I have a tendency to rely too much on subtext as a shortcut, but we live in a low-context culture, not in a high-context one - people here don't reflexively decode symbols to that level. I need to play up the Daoist aspects of Klein's story, why he had to be a skunk rather than something else. I need to eventually make him confront the clothing industry's practices that basically spurs on his story more directly than simply by escaping from it, and by extension all judgments about others based on their clothes "making the man" and appearances in general (tying it to Rakim's thematic). I need to make the contrast between poetic animism and Boko's collecting as a metaphor for the rejection of the accumulation of capitalism more explicit. I need to follow Klein's trajectory from Boko to Brazil back to the Bolgia, and expand on Bridges and Fugue's backstory in their own chapter, because they have relevant repercussions later on.
The metaphor of Bridges the otter "getting at" what's good in an "urchin" who can be "hard to approach, but with a chewy center" needs to be spelled out, the "object" theme explored through Fugue's stitching practice on plushies, and the "precision" aspect of his OCD should be a logical factor in why he eventually refuses to "let God sort them out" even when Atlan tells him to do so.

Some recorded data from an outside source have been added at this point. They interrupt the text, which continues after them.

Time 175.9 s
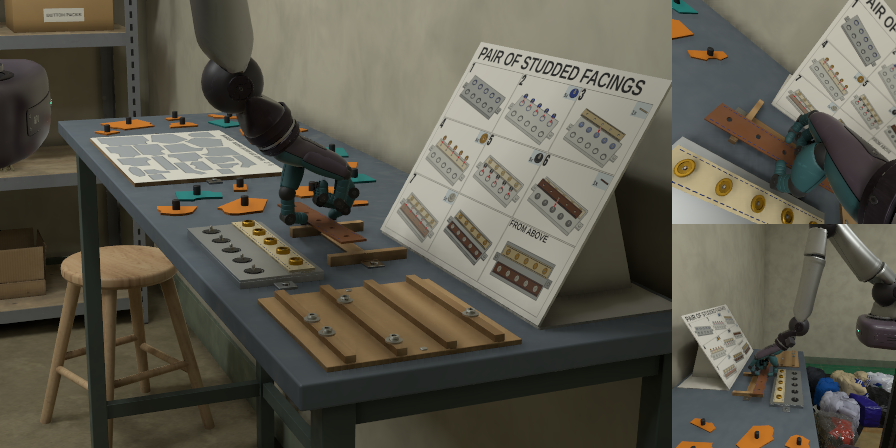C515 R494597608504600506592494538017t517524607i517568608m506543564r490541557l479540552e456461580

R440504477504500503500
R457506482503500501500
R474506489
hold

Klein being responsible for someone losing an arm makes his story a great complement to Rakim's, just as being queer religious immigrants connects Rakim to Mano. Mandrake also needs an "origin" chapter, where I talk more about his spiritual, family and professional struggles, and describe his resulting humanizing approach to logotherapy. I need to talk about him being a Jewish otter, thus refusing to eat shellfish - the favorite food of otters! - even though he's a homosexual, to emphasize the ironic frequency of the opposite leeway/strictness interpretations, plus gay history with therapy. Diaz is important because what happens to him through Boko is the "dark" version of what happens to Rakim through Ogun.

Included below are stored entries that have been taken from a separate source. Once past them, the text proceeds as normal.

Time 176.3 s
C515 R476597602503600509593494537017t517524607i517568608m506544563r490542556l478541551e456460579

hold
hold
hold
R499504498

I need to actually talk about what's similar but very different between Fishism and candomble! Or the opportunity to have Klein fight the Fishist lobster is practically wasted, beyond a more cursory stab at determinism. And yes, the red fish Betta from Flame War is the same one who attacks Soma in Before A Fall. She starts out as a 'good' or at least neutral character, deliberately to become a villain in the second half, to show how becoming deeply embittered can take someone from passionate activist to rampaging sociopath without really noticing where the shift is happening to you. I don't want the Fishists - I didn't include that as the name but that will definitely be it - to come across as random nutjobs, since on some level I'm comparing every religion at its inception to them. I want them to come across as legitimately pissed off, but not really knowing what to do about it, so latching on to something that comes along that tells them what that could be, even if it might be "questionable," because all belief has to negotiate to which extent that compromise is acceptable or not.
What if you were alive at a time when someone was trying to make a religion based on the words of an atheist you loved, but to turn it into a religion of violence against their enemies? You'd probably try to stop them, wouldn't you?